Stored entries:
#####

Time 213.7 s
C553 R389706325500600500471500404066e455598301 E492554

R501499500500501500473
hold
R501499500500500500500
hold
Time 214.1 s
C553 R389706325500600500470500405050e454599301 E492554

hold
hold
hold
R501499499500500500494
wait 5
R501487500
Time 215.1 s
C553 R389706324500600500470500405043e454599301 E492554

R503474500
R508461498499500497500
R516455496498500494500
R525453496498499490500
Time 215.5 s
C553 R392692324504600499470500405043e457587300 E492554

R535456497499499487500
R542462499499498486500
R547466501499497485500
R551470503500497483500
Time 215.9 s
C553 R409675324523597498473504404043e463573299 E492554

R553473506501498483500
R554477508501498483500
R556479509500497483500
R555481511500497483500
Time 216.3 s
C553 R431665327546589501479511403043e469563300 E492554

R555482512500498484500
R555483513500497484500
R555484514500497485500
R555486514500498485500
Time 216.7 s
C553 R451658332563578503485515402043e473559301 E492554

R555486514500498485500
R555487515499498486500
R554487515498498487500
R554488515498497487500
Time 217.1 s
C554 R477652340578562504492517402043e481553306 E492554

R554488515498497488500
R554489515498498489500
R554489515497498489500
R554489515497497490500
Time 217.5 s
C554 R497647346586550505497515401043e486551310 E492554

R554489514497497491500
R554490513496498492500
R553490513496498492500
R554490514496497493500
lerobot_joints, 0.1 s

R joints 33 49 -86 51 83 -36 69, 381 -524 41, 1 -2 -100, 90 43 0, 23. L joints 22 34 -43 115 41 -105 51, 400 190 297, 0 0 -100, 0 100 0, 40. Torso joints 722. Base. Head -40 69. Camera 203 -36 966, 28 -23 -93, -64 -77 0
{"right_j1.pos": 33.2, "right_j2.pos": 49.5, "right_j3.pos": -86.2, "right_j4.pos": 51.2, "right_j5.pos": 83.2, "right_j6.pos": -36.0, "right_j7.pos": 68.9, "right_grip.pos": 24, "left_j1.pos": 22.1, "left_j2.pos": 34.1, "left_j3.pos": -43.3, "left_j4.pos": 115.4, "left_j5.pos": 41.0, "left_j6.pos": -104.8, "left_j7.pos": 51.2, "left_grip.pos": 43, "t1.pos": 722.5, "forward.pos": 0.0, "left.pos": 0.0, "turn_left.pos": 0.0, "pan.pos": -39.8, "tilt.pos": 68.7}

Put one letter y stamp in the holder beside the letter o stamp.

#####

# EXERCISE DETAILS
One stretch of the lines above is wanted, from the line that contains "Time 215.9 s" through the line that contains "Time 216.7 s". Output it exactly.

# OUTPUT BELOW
Time 215.9 s
C553 R409675324523597498473504404043e463573299 E492554

R553473506501498483500
R554477508501498483500
R556479509500497483500
R555481511500497483500
Time 216.3 s
C553 R431665327546589501479511403043e469563300 E492554

R555482512500498484500
R555483513500497484500
R555484514500497485500
R555486514500498485500
Time 216.7 s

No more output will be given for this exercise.